Read Linked Data Event Streams With HTTP

Although the Linked Data Event Streams are advised to read with an LDES Client, an Event Stream can also be retrieved via HTTP.

When manually retrieving an LDES, we can make a distinction into 3 categories:

Retrieving an Event Stream

By browsing to an Event Stream following the pattern {hostname}/{event stream}, you are able to read the shape of the Event Stream, its views (along with its configured fragmentations) and configured DCAT information.

Retrieving a View

By following the previously mentioned views or by following the pattern {hostname}/{event stream}/{view}, the view page will be shown. This contains information about how many members are in this Event Stream, the configured DCAT information and the tree:Relation that points to the root fragment.

Retrieving a fragment

Finally, by following the root fragment from a view or by following the pattern {hostname}/{event stream}/{view}?{fragmentation specific parameters}, the fragment page will be shown. Depending on whether any fragmentations are defined, this either contains a partitioned fragment page or one or multipletree:Relation that point to partitioned fragment pages.

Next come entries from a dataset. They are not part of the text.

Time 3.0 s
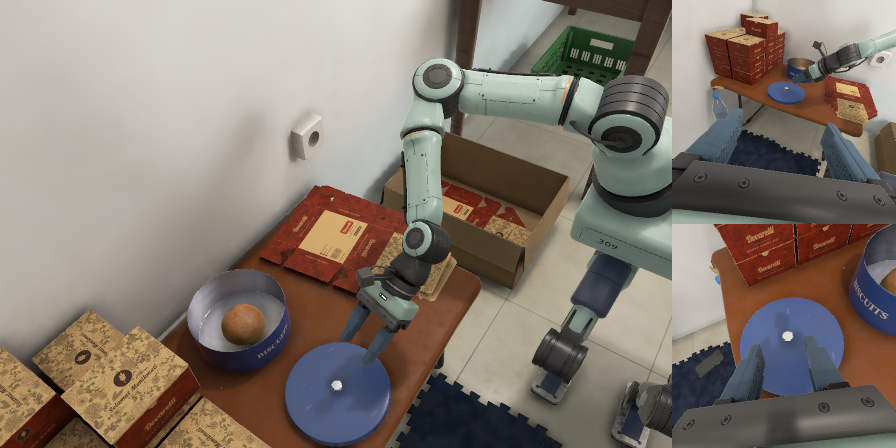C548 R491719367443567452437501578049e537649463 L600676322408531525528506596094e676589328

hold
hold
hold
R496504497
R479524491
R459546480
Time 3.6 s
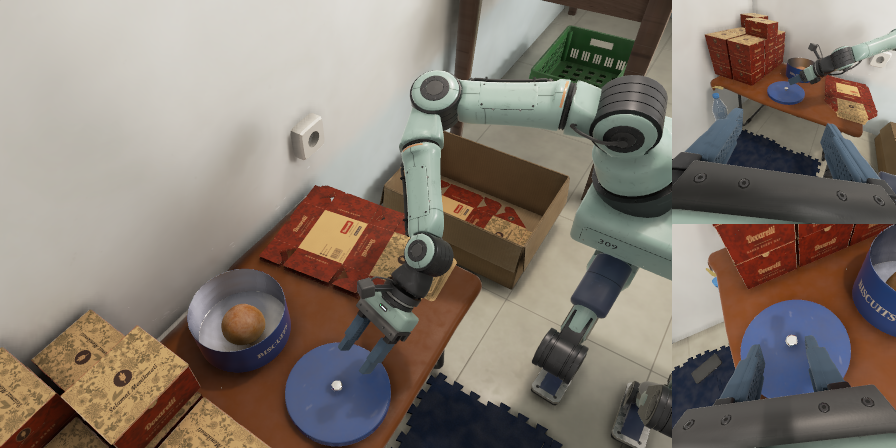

These partitioned fragments contain the actual members.

Retrieving a fragment in a streaming way

When retrieving a fragment, it is possible to receive the fragment page in a streaming way by specifying the accept type as text/event-stream. The fragment will then always be converted to the application/rdf+protobuf format. Because server-side events are used we encode the data to base64.

When retrieving a fragment in this way, not all the data will be received at once.

  1. First the statements relating to the fragment itself and its relations to other fragments will be send. This event will have the name: metadata.
  2. Then all members will be send one by one. These events will have the name: member.

Every piece of the fragment data is wrapped in the data part of a Server-side event.

This method is useful when retrieving large fragments because you do not have to wait until every member is fetched and the entire fragment is constructed to start processing the data. When consuming a fragment in this way, it is important to recognise that an error can still occur after receiving an 200 OK response from the server. When such an error occurs, the error message will be send in a Server-side event named error.